Signal propagation analysis. (a) Evolution of the potential energy distribution profile along a Frenkel-Kontorova chain in the absence of thermal fluctuations with $E_B=1k_{B}T$ and $k=100k_{B}T{\mathrm{nm}}^{-2}$. The initial contraction relaxes and does not propagate. (b) Potential energy distribution profile averaged over 5000 trajectories for identical chains affected by thermal fluctuations, normalized by the average energy per bead in a chain without perturbations, $\langle U_{i,0}\rangle$. In this case, the compression is active and propagates diffusively.
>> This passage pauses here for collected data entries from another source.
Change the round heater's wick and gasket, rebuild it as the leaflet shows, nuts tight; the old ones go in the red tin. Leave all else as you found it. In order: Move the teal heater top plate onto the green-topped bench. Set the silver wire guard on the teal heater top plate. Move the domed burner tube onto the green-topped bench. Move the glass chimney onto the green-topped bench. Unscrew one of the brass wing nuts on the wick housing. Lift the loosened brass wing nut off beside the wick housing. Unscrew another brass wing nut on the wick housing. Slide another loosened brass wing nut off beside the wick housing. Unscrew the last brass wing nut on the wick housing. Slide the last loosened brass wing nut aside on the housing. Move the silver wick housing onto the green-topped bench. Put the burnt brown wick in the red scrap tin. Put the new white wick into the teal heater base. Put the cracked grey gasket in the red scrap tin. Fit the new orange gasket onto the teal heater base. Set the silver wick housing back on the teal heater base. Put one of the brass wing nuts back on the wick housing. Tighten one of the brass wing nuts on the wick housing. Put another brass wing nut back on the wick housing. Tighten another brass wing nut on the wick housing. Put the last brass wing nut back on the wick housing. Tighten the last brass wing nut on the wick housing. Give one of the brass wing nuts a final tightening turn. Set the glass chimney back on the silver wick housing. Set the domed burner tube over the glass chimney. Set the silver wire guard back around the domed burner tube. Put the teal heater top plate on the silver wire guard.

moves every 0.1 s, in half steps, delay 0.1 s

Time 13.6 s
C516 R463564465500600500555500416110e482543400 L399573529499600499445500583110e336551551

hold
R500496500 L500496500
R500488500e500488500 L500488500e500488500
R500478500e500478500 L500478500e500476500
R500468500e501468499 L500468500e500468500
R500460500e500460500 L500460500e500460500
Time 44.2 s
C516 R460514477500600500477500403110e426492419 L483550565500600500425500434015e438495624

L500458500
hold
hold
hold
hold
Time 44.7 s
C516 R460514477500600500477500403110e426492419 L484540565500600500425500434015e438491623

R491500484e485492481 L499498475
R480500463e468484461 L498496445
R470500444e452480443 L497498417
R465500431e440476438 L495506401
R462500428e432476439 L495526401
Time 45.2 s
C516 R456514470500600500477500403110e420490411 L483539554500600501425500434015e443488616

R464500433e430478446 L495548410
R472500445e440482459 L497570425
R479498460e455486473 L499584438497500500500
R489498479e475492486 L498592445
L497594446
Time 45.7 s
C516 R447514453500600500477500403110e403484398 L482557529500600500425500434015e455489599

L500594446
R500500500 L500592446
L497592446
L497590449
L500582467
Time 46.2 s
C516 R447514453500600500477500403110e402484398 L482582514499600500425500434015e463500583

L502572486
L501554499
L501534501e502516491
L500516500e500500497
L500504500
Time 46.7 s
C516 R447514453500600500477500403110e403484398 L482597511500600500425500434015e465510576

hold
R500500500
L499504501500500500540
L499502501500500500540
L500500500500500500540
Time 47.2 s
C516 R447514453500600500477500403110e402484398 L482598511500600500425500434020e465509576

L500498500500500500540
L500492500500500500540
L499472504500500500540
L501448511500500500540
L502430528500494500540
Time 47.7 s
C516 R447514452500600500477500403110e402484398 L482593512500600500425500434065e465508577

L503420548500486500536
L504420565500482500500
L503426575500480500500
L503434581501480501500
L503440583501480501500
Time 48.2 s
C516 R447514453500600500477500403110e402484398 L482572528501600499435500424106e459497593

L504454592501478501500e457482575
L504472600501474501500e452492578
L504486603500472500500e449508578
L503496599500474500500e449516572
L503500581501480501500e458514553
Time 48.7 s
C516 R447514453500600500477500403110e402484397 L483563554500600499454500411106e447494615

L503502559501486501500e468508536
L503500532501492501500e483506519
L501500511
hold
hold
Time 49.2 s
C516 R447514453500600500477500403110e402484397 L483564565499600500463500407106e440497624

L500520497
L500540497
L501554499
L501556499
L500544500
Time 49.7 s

The averaged signal has been filtered by applying the Savitzky-Golay algorithm with a window size of 51 data points [27] (black). The fit curve (red) corresponds to the solution to the diffusion equation with a reflecting boundary at $x=0$ with the diffusion constant $D$ extracted from the fit. (c) Dynamics of the position of the potential energy front $x_{fr}$ for different $E_B$ and $k$ pairs, indicated in brackets. The front position $x_{\text{fr}}$ is the position where the filtered signal reaches the threshold. The units of $E_B$ and $k$ are $k_{B}T$ and $k_{B}T{\mathrm{nm}}^{-2}$, in all plots, respectively, where $T$ is the room temperature.

Figure 3

Diffusion coefficient of a kink generated in the center of a Frenkel-Kontorova chain for different chain stiffness $k$ and bond energy $E_B$, each extracted from the energy average of 2000 kink trajectories, normalized by the minimum diffusion constant required to transmit the signal, $D_0$, the maximum chain stiffness, $k_0=65k_{B}T{\mathrm{nm}}^{-2}$, and the maximum activation energy, $E_A=20k_{B}T$. The upper limit (magenta) corresponds to the limit where the activation energy cannot overcome the first potential barrier. The orange line limits the cases where the diffusion constant is $D_0$. Hydrophobic bond energy differences $E_B$ below $1k_{B}T$ ($E_B/E_A=0.05$) lead to unstable chains (white). Finally, the maximum energy released between a pair of hydrophobic residues $E_B$ is approximately $4k_{B}T$ ($E_B/E_A=0.2$) [35] (light green).

Figure 4

(a) Sketch of the discontinuity model. (b) Potential energy distribution profile at $t=1\mu \mathrm{s}$ averaged over 5000 trajectories for chains with $E_B=1k_{B}T$ and $k=100k_{B}T{\mathrm{nm}}^{-2}$ affected by thermal fluctuations, which include a discontinuity (light gray line) affecting the region highlighted in light red, normalized by the average energy per bead in a chain without perturbations, $\langle U_{i,0}\rangle$. This distribution is compared with that of a chain with the same $k,E_B$ properties which does not have a discontinuity (black line), discussed in Fig. 2. Both filtered signals have been obtained by applying the Savitzky-Golay algorithm with a window size of 51 data points [27] on the original signal averages. The fit curves (dashed lines, red and blue for the no-discontinuity and discontinuity cases, respectively) correspond to the solution to the diffusion equation with a reflecting boundary at $x=0$ with the indicated diffusion constant $D$ values extracted from the fit.